The Princeton Fire Department received a $361,500 grant from the U.S. Department of Homeland Security earlier this month, partly in light of the uncertain future of the University’s volunteer firefighter program.
The University’s program, set to expire in June, was established in 2009 as a one-year pilot program that allows University employees — many of whom work in the Facilities and Public Safety departments — to join the all-volunteer company as either full members or associates. The 90-person Princeton Fire Department includes around 30 University volunteers.
The associate status, which was established as part of the pilot program, allows University employees to only respond to calls during working hours, while full members are required to respond to calls 24 hours per day.

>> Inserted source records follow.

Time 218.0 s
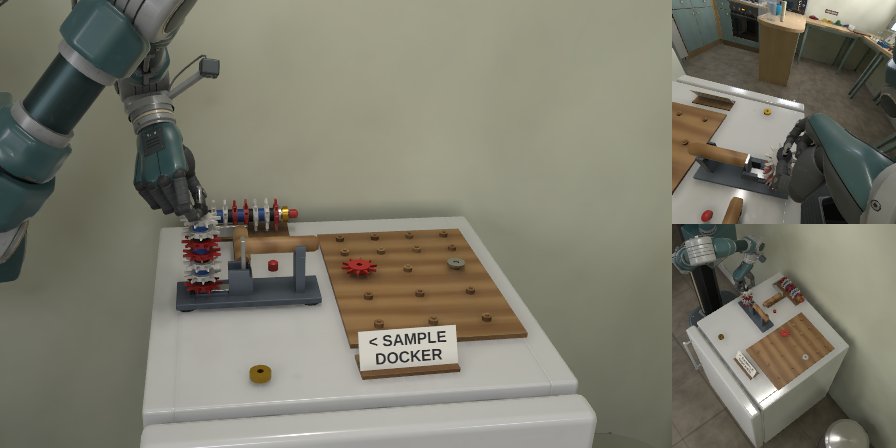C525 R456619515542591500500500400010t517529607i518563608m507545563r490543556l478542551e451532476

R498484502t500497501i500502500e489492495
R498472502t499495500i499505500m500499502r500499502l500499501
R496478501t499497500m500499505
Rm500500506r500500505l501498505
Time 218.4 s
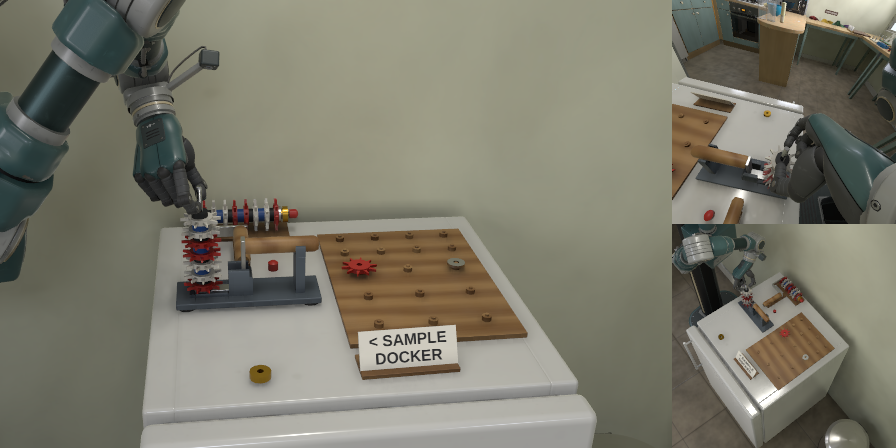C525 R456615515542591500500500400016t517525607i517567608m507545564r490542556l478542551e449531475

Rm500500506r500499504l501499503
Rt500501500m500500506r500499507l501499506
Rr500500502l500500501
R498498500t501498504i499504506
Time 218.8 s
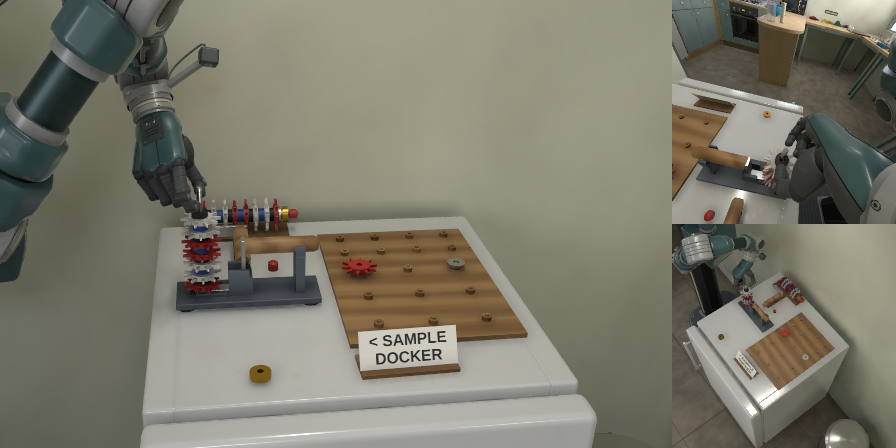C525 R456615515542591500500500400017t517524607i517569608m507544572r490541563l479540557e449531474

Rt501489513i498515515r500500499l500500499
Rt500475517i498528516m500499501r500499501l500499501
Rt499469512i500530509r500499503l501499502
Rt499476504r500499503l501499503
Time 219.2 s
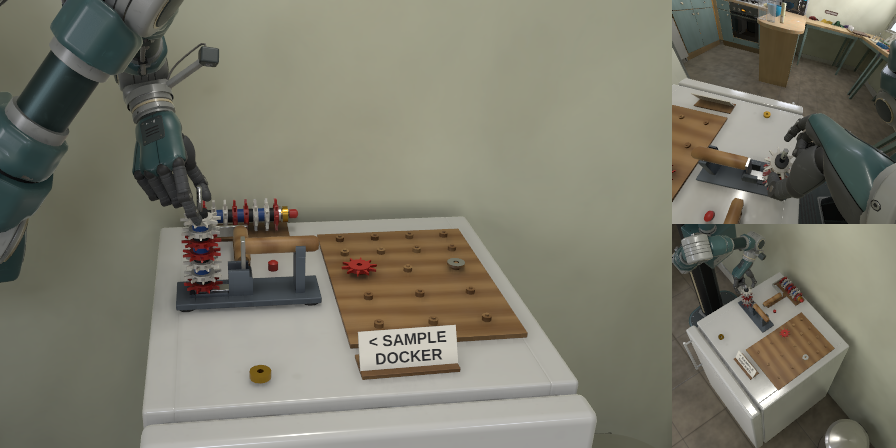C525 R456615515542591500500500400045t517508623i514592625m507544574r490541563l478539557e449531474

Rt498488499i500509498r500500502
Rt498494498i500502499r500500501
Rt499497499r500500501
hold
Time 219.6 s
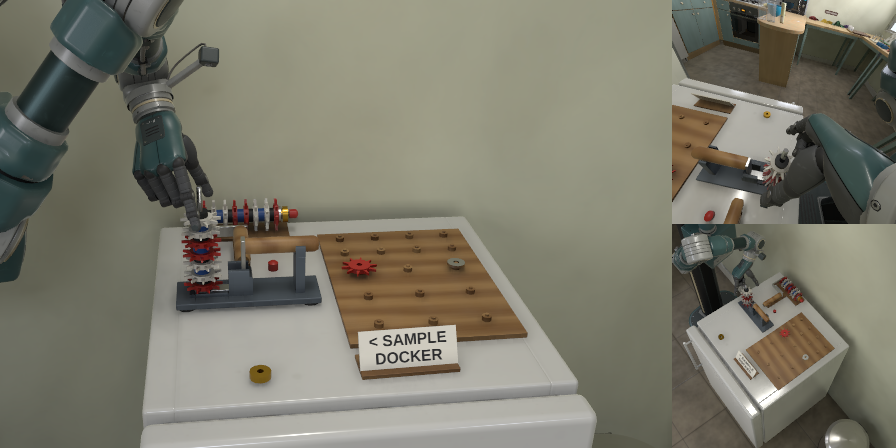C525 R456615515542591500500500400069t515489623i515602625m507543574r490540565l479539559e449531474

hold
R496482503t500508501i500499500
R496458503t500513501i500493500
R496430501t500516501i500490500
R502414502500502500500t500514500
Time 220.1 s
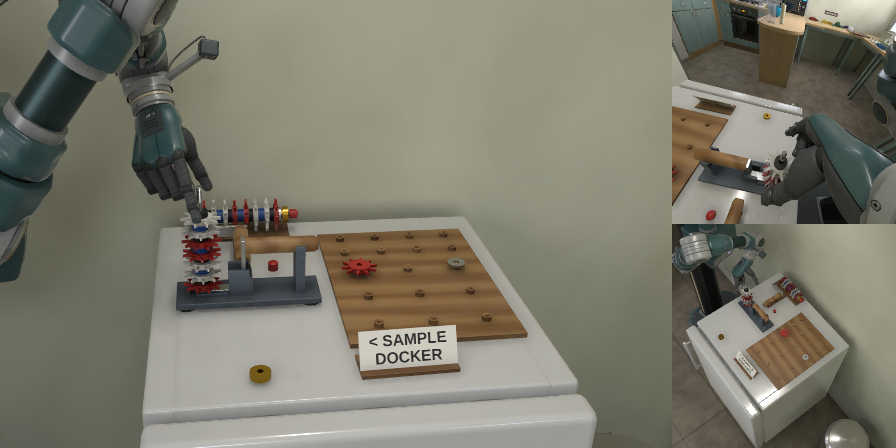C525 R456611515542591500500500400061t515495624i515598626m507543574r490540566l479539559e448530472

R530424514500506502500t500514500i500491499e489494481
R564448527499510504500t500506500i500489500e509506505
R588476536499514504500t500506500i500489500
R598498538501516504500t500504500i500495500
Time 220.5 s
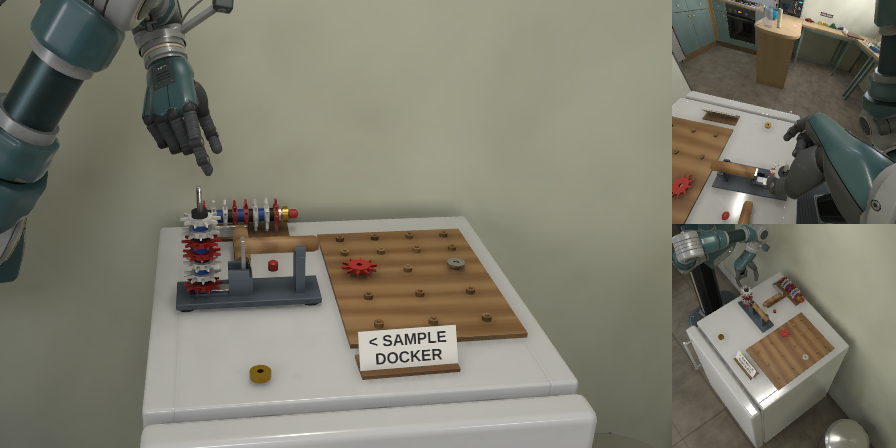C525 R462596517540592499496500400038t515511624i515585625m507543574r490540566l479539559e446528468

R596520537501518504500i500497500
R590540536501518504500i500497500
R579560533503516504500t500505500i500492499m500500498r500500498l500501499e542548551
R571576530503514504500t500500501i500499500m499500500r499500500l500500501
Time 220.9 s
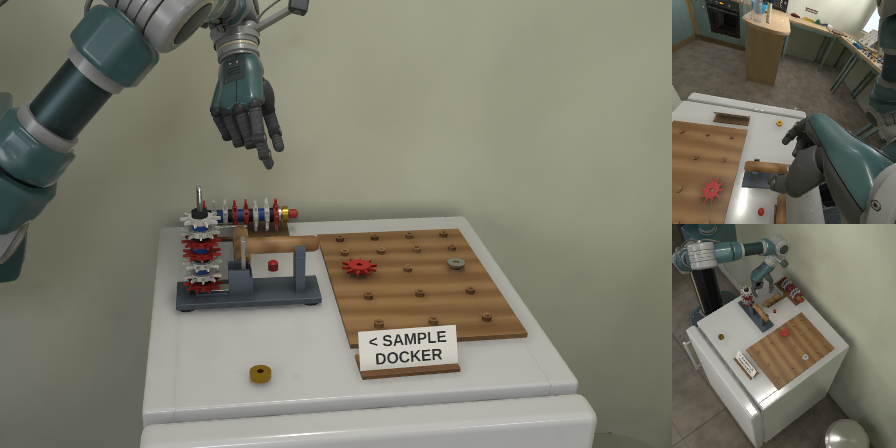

The associate schedule is especially helpful at providing volunteers during the hours when full members are in school or at work, Borough Director of Emergency Services Mark Freda explained in an email.
“Clearly there is a cost to the University to allow employees to leave work for calls and training, but one of the primary reasons to start the program was to provide this type of help,” Freda said. “All indications are that the program is a success and continuing would seem to make a lot of sense.”
The University also provides $100,000 every year to fund Freda’s position with the Borough.
Though the University has yet to decide on the future of the program, the fire department will be partly appropriating the federal grant, which was secured from the Federal Emergency Management Agency as part of its Staffing for Adequate Fire and Emergency Response initiative, to ensure against the potential end of the program.
The grant, which will be distributed over a four-year period, will help pay for Freda’s salary and outreach initiatives, such as improving the sleeping bunks at the Witherspoon Street firehouse, an annual mailing to residents to ask for volunteers, online recruiting, a recruitment trailer at the Princeton Garden Theatre and other marketing costs for signs and ads.
However, University spokeswoman Emily Aronson said in an email that the University is interested in continuing the volunteer program and cautioned against taking the grant as a sign of the program’s demise.
“The program is a great example of the University and town working together to provide benefits to the greater Princeton community,” she said. “Like any pilot program, it will be reviewed by the University and the Princeton Fire Department to determine how we can best continue to work together.”
Michael Christensen, an engineer at the University’s utility plant and a University volunteer at the fire department, said in an email that he “sincerely” hoped the program would continue and eventually be made permanent.
“I knew from the very first meeting, when the pilot program started, that this was going to be a very worthwhile and special program,” he explained. “We have a good group of people and a deep camaraderie among the participants … Personally, it is very rewarding.”